Business leaders warn Tory candidates against focus on corporate tax cuts

Business leaders have warned future leaders of the Conservative Party against headlines about corporate tax cuts without a longer-term plan to grow and support investment in the UK.

MPs such as Liz Truss and Nadhim Zahawi, who are vying to become the next prime minister, have put tax cuts at the center of their arguments, including reversing the proposed rise in corporation tax. Some have also called for a reform of professional tariffs and a reduction in national insurance costs.

Businesses, however, are skeptical of the need for an immediate corporate tax cut, arguing that it is a tax levied on profits at a time when many businesses are facing recession.

“A lot of businesses would see no benefit from corporation tax cuts because they’re not making money,” said Stephen Phipson, head of Make UK, which represents manufacturing in the UK.

Claire Walker, co-executive director of the UK Chambers of Commerce, said: “Businesses are not interested in headlines; they want realistic levels of tax cuts and while a reduction in corporate tax would be welcomed by businesses, the immediate need is still great.

She underscored the need to cut value added tax on energy bills and reverse the National Insurance hike, adding: “Talking about a 15% headline corporate tax rate could place the UK in breach of new international agreements as the effective rate would. be below [that] once allowances and deductions have been taken into account.

Kate Nicholls, head of UKHospitality, which represents many high street businesses, said: ‘You have to make a profit before you pay corporation tax and for many businesses in the sector the question now is viability at the day by day in the face of soaring prices. energy costs, food bills and labor shortages. . . we want to see urgent action here first and foremost to make sure we have the right conditions for growth.

There were also concerns about the speculative nature of the Tory MPs’ proposals, as they outlined policies interpreted as aimed at winning leadership rather than protecting Britain’s economy from a downturn.

A business leader has dismissed some candidates’ political proposals as “a fantastic economy”.

Phipson said companies were much more concerned with cutting the costs of doing business in an era of runaway inflation, which included business tariffs, VAT and national insurance.

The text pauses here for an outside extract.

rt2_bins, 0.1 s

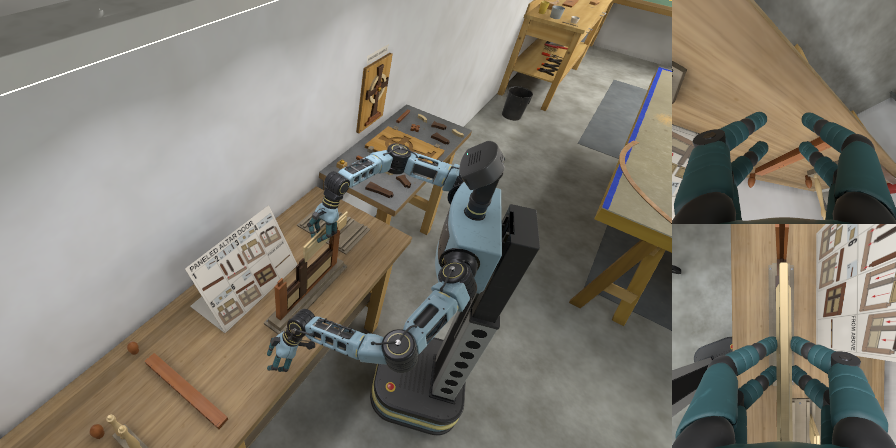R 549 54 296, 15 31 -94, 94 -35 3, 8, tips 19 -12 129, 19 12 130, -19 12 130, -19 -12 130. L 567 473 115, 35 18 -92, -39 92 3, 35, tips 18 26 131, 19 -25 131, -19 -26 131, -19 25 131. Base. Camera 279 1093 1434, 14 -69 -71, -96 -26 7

Employers’ organization CBI is due to release a “plan for growth” on Wednesday which will also call for reform of business rates and new investment incentives as part of a package of support measures.

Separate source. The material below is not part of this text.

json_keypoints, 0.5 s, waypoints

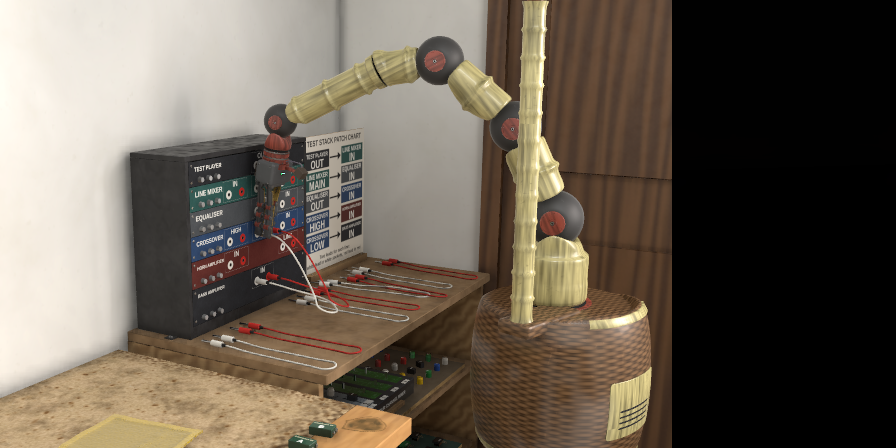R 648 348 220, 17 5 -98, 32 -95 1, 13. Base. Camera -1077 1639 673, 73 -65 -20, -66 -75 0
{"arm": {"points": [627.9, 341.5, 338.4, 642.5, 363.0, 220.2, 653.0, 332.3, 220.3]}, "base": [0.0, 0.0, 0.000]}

Craig Beaumont, head of external affairs at the Federation of Small Businesses, said a corporate tax cut was not even among the top five demands of small businesses and start-ups.

He said the government should reconsider the broader business tax package, adding: “There is an opportunity to cut VAT, cut fuel taxes and help with energy bills, as well than to proceed with the long-awaited reform of corporate rates.”

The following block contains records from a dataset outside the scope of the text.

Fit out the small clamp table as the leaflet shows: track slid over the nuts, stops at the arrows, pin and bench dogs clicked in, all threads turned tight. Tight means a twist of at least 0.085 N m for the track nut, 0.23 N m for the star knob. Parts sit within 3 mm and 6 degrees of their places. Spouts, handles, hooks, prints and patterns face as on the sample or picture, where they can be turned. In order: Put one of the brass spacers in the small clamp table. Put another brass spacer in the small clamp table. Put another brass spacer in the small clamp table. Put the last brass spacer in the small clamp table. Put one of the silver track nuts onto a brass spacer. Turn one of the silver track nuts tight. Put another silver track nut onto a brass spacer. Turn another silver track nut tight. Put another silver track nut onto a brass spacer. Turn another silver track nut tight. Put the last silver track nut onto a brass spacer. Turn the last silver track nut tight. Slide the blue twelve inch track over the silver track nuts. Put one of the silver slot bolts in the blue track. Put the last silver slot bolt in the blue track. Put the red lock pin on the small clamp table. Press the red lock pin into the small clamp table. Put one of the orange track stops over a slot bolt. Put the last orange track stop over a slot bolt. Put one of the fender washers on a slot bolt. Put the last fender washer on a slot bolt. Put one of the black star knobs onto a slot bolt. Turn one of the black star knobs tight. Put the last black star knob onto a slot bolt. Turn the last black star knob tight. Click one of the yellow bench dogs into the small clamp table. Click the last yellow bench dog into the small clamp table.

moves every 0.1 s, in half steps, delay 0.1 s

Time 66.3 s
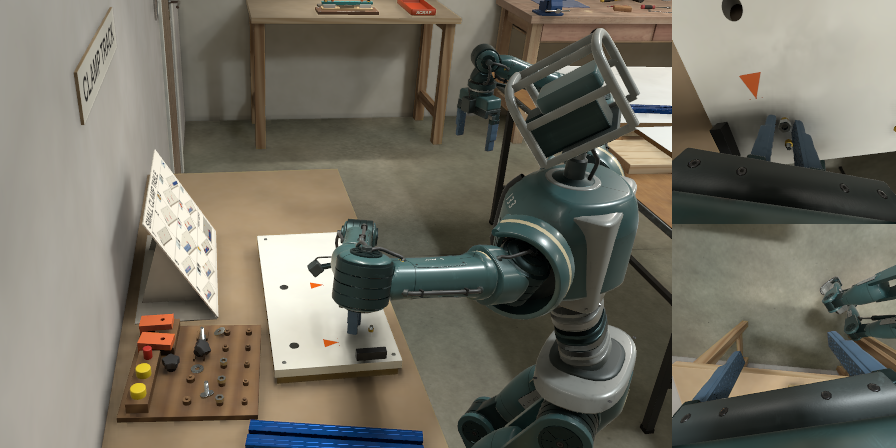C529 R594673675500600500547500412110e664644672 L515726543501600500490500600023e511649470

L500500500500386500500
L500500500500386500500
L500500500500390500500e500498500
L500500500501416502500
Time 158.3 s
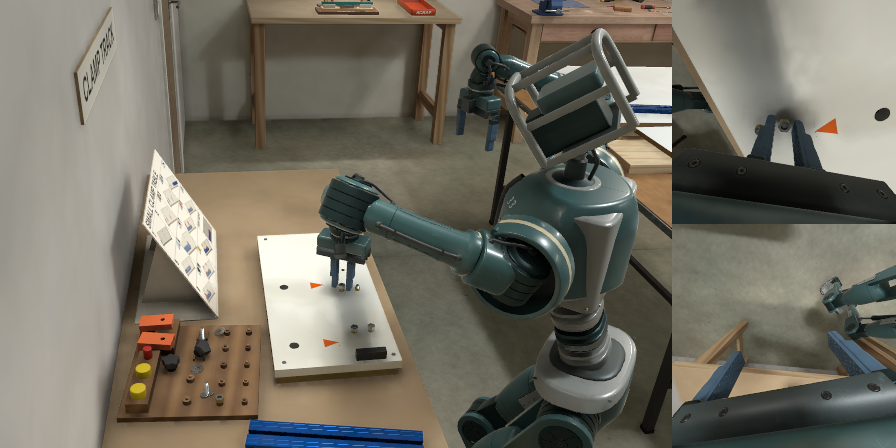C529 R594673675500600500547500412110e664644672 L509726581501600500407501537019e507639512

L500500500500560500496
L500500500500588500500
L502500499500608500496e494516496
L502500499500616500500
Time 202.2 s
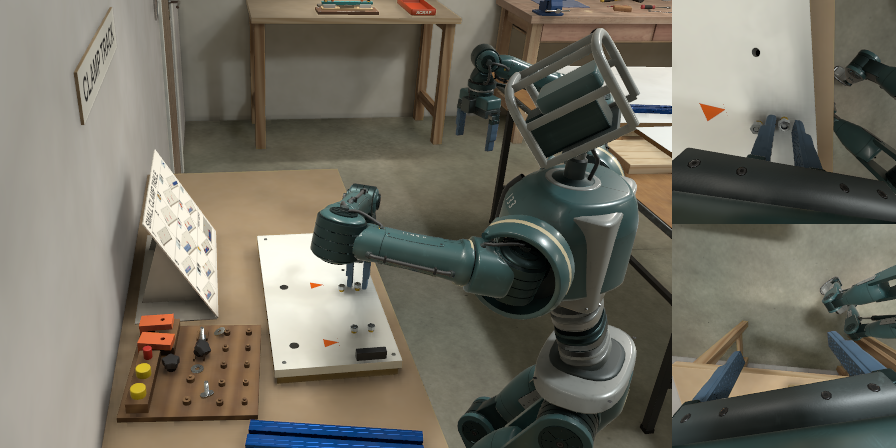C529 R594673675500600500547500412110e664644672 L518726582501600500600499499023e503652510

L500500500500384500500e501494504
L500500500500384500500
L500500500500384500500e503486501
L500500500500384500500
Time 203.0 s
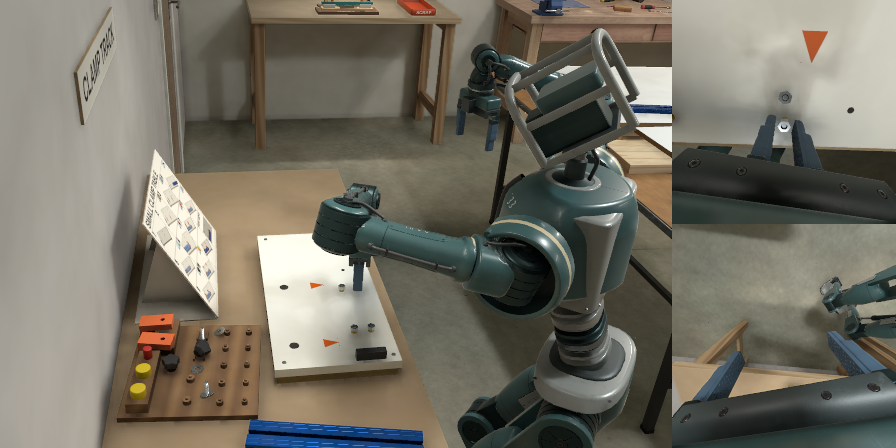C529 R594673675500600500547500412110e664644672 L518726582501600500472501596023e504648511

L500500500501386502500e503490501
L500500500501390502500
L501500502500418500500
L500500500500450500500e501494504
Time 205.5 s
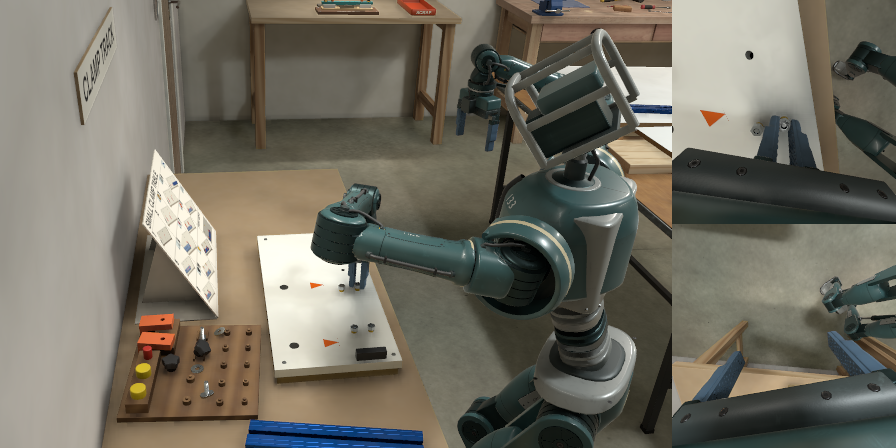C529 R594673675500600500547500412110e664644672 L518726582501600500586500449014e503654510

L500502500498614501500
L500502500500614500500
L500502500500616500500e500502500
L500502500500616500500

A business executive said, “There is no business in the world that makes investment decisions based on overall corporate tax. It’s the other taxes that need to be fixed urgently, but every candidate needs a credible, costed plan and [to] demonstrate that this will not lead to inflation.

Many industry leaders also worry that headline-grabbing tax cuts have trumped tougher policies aimed at spurring growth and tackling rising prices.

“Where is the long term plan for the UK?” Phipson asked. “So far these are just sound bites, but this is just the beginning. Businesses want to know why they should invest in the UK.

Candidates viewed most favorably by business leaders so far include former Chancellor Rishi Sunak, who has built strong relationships with many businesses during the pandemic, and his successor Nadhim Zahawi, who is seen as sympathetic. to the industry given his business experience.